The first company we’ll focus on is Twitter, because the functionality of this system is widely understood (see figure 5.4).

Figure 5.4. The interaction between a client and Twitter can include multiple types of interactions. The initial request and response is usually logging in, or client authentication. From that point, a client can either add new updates to the system or read the current feed of updates in the system. Each of these transactions works the same way: a request is sent from the client, and the server processes the request and sends a response back to the client.

The most basic use cases for Twitter are adding to and reading from the activity stream, which could be done with a standalone application or as an integration with another product such as an online magazine or separate social system. For this, an agile user story might be, “As a Twitter user, I want to be able to post updates and view my message stream so that I can share information and keep up with updates from the people I follow.” The use case could be expressed slightly differently. Viewing the action stream of the agile user story, a development-focused API use case could be the following:

  • Log in with the platform.
  • Post a message to the user’s stream.
  • Read the user’s message stream to display the new content in context.

To support this use case, the platform must make it easy and fast to perform these actions.
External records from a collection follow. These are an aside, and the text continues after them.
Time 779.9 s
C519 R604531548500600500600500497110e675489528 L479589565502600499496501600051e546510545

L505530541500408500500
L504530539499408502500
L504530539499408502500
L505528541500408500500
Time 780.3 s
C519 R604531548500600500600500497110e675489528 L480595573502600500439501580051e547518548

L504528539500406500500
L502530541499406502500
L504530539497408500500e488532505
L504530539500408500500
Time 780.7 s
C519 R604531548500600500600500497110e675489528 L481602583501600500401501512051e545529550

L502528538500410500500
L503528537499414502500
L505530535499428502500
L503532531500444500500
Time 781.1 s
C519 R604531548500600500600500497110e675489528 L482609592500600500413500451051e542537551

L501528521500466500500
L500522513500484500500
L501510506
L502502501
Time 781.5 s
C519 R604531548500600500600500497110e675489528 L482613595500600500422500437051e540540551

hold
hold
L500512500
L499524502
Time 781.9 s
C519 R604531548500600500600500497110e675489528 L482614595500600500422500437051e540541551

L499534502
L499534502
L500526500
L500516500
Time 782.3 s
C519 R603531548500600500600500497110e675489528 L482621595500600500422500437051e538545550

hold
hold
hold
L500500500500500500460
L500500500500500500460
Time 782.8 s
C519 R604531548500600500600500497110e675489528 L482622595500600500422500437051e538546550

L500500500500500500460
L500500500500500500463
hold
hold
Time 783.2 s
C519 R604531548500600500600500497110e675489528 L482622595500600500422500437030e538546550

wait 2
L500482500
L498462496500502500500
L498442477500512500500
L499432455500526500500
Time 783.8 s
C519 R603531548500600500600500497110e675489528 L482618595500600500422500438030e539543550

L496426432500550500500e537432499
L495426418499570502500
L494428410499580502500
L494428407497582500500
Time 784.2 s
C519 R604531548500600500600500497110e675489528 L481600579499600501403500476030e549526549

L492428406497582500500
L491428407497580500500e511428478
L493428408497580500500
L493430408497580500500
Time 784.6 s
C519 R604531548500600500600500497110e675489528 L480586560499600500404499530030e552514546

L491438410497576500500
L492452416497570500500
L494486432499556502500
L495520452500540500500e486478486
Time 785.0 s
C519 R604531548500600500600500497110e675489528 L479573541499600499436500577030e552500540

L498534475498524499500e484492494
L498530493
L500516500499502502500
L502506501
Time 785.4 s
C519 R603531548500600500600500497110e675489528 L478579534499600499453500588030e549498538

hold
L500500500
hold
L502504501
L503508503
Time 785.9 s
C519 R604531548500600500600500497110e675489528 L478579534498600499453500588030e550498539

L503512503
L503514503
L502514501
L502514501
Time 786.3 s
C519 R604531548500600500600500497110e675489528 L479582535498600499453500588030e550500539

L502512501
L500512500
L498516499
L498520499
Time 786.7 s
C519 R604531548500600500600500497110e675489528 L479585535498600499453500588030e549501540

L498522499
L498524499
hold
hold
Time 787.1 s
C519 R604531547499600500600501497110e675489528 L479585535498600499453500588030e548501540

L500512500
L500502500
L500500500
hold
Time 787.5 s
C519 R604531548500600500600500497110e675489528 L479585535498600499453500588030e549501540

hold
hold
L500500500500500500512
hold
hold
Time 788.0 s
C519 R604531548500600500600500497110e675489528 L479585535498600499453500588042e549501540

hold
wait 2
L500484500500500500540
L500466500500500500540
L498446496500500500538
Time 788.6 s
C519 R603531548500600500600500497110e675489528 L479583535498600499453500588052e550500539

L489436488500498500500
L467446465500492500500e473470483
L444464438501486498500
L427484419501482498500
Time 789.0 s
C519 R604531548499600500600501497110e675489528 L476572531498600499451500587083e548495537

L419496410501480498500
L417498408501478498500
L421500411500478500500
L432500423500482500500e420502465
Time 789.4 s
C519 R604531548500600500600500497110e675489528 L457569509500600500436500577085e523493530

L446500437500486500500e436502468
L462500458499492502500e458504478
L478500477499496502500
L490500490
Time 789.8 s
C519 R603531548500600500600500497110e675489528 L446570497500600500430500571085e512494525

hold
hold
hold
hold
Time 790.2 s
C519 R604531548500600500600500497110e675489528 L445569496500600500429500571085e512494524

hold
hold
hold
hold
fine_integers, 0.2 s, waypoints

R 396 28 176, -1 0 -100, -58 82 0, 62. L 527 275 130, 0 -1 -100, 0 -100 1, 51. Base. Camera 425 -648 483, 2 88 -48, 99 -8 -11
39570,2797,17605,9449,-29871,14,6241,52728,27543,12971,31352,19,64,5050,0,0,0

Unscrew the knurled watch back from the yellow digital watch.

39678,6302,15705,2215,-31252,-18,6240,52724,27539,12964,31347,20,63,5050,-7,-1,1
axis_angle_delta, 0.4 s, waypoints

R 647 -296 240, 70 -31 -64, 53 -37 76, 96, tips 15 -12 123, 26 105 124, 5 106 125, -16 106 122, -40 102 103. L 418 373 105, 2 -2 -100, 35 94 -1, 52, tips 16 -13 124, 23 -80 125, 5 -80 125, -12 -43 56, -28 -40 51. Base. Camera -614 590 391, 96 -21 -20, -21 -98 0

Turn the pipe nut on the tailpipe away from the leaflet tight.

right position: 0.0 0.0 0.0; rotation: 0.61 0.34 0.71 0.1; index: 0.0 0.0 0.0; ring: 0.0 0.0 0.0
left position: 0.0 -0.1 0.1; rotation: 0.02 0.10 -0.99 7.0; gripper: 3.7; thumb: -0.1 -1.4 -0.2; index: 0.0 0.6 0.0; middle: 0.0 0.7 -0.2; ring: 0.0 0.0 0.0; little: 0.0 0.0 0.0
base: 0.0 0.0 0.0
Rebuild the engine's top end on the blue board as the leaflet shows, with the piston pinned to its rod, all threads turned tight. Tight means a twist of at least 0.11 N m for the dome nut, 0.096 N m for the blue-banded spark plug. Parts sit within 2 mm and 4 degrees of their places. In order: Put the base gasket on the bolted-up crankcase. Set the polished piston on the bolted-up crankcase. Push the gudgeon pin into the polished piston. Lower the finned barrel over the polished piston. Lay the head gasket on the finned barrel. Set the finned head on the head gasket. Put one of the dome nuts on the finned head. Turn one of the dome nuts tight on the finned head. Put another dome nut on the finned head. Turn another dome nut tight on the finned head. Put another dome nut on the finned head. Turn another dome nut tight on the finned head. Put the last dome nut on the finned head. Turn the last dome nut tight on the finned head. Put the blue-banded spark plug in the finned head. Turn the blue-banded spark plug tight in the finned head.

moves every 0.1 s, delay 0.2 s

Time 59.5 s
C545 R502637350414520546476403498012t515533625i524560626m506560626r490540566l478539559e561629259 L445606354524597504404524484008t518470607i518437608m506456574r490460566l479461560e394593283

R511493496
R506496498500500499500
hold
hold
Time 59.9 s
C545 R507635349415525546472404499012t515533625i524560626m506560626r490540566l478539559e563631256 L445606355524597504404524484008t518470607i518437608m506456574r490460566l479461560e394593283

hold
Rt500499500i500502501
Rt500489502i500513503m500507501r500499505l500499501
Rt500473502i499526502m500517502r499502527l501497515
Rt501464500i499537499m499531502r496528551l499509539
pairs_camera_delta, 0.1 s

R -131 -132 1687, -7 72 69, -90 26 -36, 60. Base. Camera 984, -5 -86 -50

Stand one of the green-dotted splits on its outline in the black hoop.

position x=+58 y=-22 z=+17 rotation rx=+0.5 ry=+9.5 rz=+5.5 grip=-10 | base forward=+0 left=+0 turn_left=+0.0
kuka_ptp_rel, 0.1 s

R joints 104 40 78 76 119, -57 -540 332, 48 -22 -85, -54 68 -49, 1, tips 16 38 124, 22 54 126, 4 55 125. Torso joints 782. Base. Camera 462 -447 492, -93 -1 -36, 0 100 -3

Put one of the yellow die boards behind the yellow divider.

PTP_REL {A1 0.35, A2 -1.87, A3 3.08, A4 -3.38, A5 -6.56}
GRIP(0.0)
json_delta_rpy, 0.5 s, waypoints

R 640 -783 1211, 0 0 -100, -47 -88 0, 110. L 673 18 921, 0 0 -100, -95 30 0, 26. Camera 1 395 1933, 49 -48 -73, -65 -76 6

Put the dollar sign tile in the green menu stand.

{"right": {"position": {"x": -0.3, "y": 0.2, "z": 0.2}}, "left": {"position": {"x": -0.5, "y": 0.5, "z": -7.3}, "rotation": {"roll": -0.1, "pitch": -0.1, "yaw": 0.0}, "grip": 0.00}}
The documentation should include sample code showing how to make these calls in order so that it’s easy and clear to developers. This sample code needs to be written by a developer or developer advocate and should include all potential client types: a native mobile application, a website application integrating with multiple facets of Twitter, or a website wanting to add the ability to share content on Twitter. Additionally, a narrative should be written by the technical team within the documentation describing the workflow for this interaction.

Twitter has also added new functionality based on use cases requested by its third-party developers. For instance, polling the API can be extremely expensive for a client and the server; making a request frequently is inefficient, and users don’t understand why their updates don’t appear immediately (see figure 5.5). To support this need, Twitter created streaming resources to which clients could “subscribe,” letting them know when an update has happened.

Figure 5.5. When waiting for changes from a platform, a client can continue asking the server whether there’s been any change, but this is expensive in terms of time and resources on the client and server side both. A subscription model, where the client “subscribes” to receive updates from the system, is much more efficient.

Twitter is also an example of a platform where a particular use case was initially supported, but usage of the system indicated that it wasn’t necessary. The API originally gave developers a choice between XML-formatted data and JSON-formatted data. Reviewing the usage of their API, the company discovered that fewer than 5% of clients were using the XML-formatted data, so it removed that option from the system and used its engineering resources for other, more popular features.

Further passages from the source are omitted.